Cuz now we only have Rect for Rect. Or if I rename it to Circle, we only have Circle for Circle. It should be very obvious by renaming it, we don't have the combination in there, do we? So let me go like this, oopsies, yeah, let me rename it back to T.

And I'm gonna add one more in there, V. And so let's say Collidable <T> for V. But we gotta do something here, right? T is the other, V is the self. V needs to be able to check for point containing, T needs to be able to give us points.

So that means I can do this, T gives me the points, V implements Contains. Okay, is anyone pretty excited about that? Is that pretty cool that we just did some generic programming here that will apply that to every single type that implements Contains and Points? That means when we go back here, look what works.

We didn't have to do this cross-section of every last thing. Instead, we just need to define the basic trait behavior and then compose it and implement it for everything that implements those two traits. Is that pretty neato? I think that's pretty neato. I just wanna try to figure out how to use this all the time.

I feel like I'm the hammer in search of a nail right now. Now that I know this is even physically possible, I'm just like, how am I gonna blank and implement myself out of this situation? I just think this is so neato that we can actually do these large-scale implementations that work on the struct themselves.

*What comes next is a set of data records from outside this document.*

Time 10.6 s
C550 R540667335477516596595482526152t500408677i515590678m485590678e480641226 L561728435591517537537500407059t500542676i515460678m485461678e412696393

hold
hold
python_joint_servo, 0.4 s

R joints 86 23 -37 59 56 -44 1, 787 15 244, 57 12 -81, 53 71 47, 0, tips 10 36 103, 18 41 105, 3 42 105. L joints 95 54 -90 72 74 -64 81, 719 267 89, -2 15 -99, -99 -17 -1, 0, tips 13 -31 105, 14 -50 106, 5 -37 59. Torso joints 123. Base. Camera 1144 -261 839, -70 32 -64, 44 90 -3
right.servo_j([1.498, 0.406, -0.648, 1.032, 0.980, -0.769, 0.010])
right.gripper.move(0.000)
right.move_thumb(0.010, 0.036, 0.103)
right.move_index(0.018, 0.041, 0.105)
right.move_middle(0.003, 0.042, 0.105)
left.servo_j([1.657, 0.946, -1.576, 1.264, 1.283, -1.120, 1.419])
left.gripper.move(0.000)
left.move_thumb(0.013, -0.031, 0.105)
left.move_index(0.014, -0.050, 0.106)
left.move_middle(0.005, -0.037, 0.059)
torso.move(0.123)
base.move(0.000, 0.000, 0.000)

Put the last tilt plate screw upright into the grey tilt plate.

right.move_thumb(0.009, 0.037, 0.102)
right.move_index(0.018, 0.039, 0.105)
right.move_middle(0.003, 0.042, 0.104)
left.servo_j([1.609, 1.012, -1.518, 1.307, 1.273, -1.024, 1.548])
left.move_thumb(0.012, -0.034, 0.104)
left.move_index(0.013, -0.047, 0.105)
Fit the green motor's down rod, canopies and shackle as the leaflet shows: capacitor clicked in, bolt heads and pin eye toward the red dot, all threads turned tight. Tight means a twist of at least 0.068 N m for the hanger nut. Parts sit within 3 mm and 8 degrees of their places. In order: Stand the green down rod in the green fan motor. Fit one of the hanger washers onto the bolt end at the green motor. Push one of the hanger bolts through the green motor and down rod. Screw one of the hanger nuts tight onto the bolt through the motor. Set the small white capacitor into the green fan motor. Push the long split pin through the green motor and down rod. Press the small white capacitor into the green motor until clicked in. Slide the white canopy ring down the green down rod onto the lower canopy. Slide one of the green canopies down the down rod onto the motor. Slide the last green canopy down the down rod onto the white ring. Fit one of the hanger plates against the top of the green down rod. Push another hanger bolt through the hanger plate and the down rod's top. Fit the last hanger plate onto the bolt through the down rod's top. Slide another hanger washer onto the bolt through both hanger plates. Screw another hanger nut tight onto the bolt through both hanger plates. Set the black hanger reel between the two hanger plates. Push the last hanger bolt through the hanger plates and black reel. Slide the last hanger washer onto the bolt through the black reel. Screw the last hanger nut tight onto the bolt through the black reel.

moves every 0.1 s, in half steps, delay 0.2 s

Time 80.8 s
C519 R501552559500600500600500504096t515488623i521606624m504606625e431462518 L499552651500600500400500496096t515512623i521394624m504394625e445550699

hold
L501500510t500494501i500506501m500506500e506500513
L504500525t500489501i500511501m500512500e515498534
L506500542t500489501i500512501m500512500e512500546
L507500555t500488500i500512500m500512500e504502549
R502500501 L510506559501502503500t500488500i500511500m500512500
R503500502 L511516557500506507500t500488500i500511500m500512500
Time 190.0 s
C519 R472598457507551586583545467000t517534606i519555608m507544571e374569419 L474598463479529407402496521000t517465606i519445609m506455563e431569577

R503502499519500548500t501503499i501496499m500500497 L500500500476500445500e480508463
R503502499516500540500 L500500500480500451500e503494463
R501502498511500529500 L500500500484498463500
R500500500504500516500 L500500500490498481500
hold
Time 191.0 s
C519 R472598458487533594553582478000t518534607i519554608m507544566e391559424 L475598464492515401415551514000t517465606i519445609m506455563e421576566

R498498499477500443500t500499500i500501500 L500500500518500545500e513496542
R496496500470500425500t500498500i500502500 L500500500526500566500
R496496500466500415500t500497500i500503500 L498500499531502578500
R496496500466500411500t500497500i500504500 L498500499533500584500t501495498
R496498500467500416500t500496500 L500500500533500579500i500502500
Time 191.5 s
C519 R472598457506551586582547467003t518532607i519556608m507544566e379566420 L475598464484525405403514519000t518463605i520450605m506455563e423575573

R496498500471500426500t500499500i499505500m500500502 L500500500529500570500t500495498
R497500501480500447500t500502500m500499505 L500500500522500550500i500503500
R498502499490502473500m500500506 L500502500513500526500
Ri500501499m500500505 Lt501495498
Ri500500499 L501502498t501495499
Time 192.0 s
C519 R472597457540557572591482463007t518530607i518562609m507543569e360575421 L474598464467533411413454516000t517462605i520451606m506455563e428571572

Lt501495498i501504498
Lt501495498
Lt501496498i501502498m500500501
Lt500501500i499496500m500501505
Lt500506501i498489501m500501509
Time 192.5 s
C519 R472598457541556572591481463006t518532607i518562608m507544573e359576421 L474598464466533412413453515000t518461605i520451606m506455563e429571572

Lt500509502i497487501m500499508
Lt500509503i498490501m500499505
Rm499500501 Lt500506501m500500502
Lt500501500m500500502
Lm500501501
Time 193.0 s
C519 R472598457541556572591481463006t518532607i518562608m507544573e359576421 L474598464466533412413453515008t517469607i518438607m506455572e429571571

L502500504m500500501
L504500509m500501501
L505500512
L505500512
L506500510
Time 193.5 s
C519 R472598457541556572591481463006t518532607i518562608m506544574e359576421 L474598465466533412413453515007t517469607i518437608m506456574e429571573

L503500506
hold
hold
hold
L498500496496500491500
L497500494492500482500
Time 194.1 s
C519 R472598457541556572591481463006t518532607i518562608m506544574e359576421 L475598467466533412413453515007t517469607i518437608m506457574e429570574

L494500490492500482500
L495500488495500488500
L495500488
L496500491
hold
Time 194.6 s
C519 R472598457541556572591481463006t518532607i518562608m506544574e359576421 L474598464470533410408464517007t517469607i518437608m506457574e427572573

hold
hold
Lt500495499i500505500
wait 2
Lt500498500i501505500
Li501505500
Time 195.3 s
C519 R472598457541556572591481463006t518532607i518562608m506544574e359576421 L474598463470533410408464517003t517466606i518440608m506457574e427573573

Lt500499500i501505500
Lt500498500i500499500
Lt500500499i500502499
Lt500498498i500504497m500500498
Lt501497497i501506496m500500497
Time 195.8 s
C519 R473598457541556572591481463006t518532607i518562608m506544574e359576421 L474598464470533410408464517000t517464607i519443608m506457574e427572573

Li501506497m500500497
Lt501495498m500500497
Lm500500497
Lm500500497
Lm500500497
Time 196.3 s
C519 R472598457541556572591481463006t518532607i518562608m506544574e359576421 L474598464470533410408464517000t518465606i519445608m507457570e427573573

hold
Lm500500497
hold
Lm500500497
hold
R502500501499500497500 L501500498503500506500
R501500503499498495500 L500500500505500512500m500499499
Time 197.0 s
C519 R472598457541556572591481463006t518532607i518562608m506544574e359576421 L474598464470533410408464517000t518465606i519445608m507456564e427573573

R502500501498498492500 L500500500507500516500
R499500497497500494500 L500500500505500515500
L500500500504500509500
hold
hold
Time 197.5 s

Now, you can kind of implement the same thing in TypeScript, you just have a function that takes in the two interfaces, so you always at the lining up the correct thing. Whereas this one, you actually have the types hanging off themselves. And that means you can do these pretty cool interactions that are just not necessarily possible in other languages.

For me, this is the end game, I think this is pretty a darn cool programming. It still gets even cooler than this, but we'll keep it here.